For the rice
- 2 cups short grain rice, white or brown
- 2 tablespoons olive oil
- 1 teaspoon cumin
- 1 teaspoon chili powder
- 1 teaspoon kosher salt
For the roasted vegetables
- 2 large sweet potatoes (1 1/2 pounds)
- ¾ teaspoon garlic powder
- ¾ teaspoon kosher salt
- 1 ½ tablespoons olive oil, plus additional for drizzling
- 2 to 3 ears corn, enough for about 2 cups* (if desired, use frozen corn and thaw)
For the dressing (makes more than enough for salads)

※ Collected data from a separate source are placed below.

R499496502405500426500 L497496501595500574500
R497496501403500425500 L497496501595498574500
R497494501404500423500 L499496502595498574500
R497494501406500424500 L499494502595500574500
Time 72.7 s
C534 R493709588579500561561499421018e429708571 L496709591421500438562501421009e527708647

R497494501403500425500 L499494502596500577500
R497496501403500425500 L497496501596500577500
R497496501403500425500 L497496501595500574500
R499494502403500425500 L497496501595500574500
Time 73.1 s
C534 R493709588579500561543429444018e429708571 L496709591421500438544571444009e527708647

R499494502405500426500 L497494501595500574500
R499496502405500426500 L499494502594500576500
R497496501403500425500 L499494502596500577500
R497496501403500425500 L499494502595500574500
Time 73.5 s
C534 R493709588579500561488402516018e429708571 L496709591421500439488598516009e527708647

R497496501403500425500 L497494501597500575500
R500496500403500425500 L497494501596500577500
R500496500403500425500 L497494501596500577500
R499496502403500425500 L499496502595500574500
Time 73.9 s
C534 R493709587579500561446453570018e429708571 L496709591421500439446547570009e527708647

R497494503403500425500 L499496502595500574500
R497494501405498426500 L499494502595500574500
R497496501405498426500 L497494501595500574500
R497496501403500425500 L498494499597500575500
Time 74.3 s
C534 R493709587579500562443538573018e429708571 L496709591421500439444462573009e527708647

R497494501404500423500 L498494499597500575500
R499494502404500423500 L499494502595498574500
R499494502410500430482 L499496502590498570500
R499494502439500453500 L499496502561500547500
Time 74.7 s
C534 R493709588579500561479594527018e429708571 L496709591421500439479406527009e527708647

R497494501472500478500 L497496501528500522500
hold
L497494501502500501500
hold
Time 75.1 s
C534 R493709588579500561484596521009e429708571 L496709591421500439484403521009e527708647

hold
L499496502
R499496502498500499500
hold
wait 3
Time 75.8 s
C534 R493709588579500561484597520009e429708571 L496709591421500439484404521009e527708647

- 4 ounce can diced mild green chiles
- 2 teaspoons soy sauce (or tamari or coconut aminos)
- 2 tablespoons sherry vinegar
- 12 tablespoons olive oil
- ¼ teaspoon pepper
For the salad
- 12 cups mixed greens
- 1 cup cherry tomatoes
- 1/2 small red onion
- ¼ cup roasted and salted pepitas
- Preheat the oven to 450°F.
- Make the rice: Follow the package instructions or use our Instant Pot rice method. Then stir in the olive oil, cumin, chili powder, and kosher salt.
- Meanwhile, make the roasted vegetables: Chop the sweet potatoes into bite-sized pieces. Mix with garlic powder, salt and olive oil. Place on a parchment lined baking sheet and roast for 20 to 25 minutes, until tender.
- Shuck the corn cobs and cut off corn kernels. Place on a parchment lined baking sheet in a single layer, and roast in the same oven for about 5 minutes until tender and bright yellow.
- Make the dressing: Thoroughly drain the green chilies. Using an immersion blender or blender, blend the chilies, soy sauce, and sherry vinegar. Add 2 tablespoons of olive oil and blend. Then gradually add another 2 tablespoons olive oil at a time and blend, until a creamy emulsion forms. (Makes more than enough for the bowls; leftovers keep in the refrigerator; warm to room temperature prior to serving.)
- Serve: Slice the tomatoes and dice the red onion. Sprinkle the tomatoes with a bit of kosher salt. To serve, place the greens in bowls, then top with rice, roasted sweet potatoes and corn, tomatoes, red onion, and pepitas. Serve the dressing on the side; store leftover dressing refrigerated.